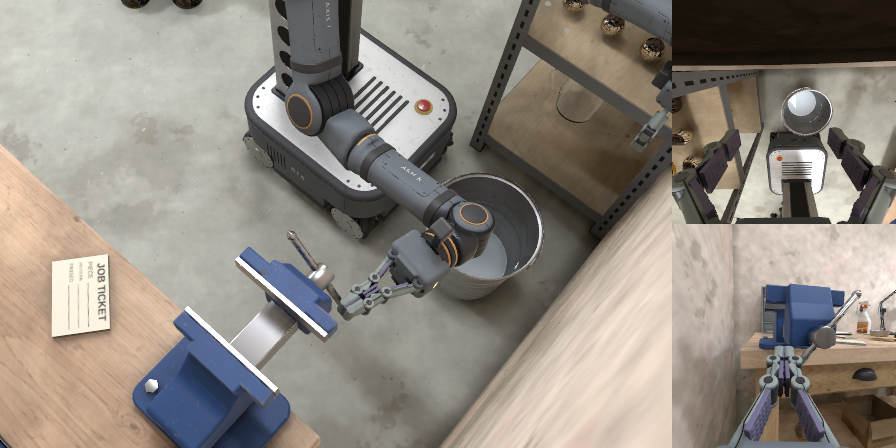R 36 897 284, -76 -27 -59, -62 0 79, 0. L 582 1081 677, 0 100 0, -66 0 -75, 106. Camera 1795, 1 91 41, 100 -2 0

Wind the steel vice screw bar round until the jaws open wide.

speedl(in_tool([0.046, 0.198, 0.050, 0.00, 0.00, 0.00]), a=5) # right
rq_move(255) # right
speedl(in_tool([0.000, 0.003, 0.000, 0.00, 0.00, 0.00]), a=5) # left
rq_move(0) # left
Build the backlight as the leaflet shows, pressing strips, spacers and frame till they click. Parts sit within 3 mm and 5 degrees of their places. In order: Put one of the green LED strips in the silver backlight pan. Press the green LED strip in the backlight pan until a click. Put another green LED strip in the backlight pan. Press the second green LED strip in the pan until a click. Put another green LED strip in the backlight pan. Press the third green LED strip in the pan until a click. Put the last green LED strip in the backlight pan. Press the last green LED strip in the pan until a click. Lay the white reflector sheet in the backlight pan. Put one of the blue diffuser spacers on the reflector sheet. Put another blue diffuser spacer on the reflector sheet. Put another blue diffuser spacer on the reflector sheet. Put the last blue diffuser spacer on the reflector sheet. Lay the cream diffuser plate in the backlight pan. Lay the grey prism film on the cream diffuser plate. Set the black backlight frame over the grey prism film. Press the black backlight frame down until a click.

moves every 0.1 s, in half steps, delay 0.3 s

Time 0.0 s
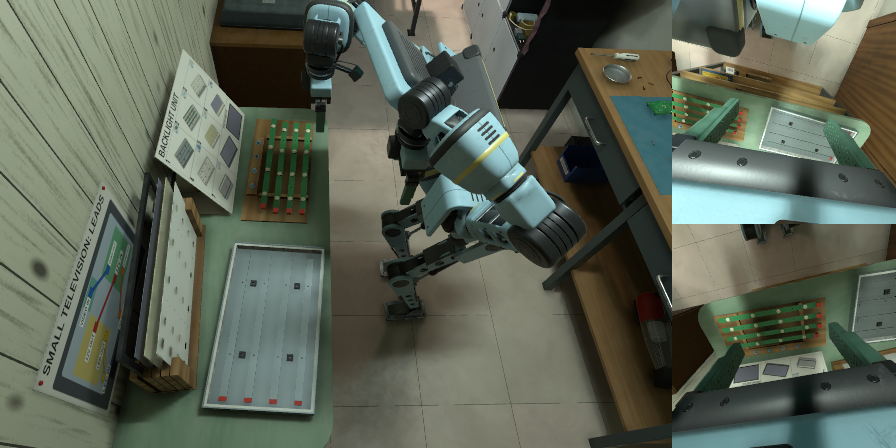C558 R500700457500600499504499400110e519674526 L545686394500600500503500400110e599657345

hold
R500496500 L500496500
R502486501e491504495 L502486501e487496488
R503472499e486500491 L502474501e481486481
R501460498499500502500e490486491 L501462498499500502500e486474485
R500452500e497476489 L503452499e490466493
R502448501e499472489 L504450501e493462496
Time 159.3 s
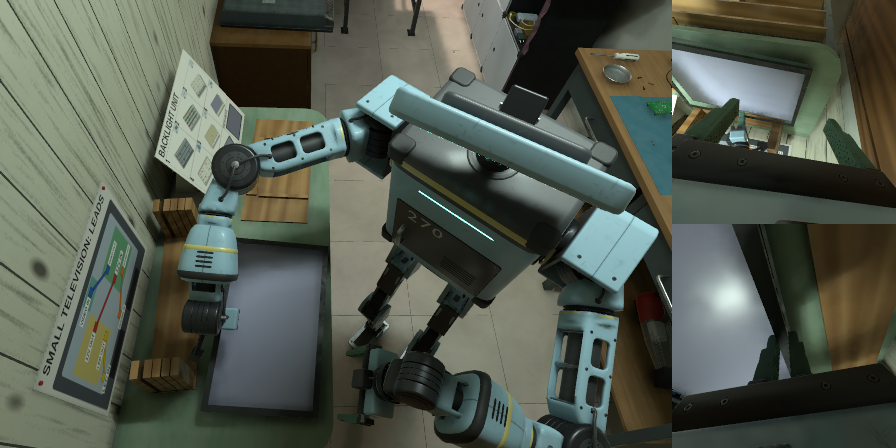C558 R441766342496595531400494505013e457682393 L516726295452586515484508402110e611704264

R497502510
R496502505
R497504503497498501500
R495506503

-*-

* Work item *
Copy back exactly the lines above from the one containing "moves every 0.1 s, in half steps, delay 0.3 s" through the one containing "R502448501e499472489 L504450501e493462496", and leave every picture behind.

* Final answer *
moves every 0.1 s, in half steps, delay 0.3 s

Time 0.0 s
C558 R500700457500600499504499400110e519674526 L545686394500600500503500400110e599657345

hold
R500496500 L500496500
R502486501e491504495 L502486501e487496488
R503472499e486500491 L502474501e481486481
R501460498499500502500e490486491 L501462498499500502500e486474485
R500452500e497476489 L503452499e490466493
R502448501e499472489 L504450501e493462496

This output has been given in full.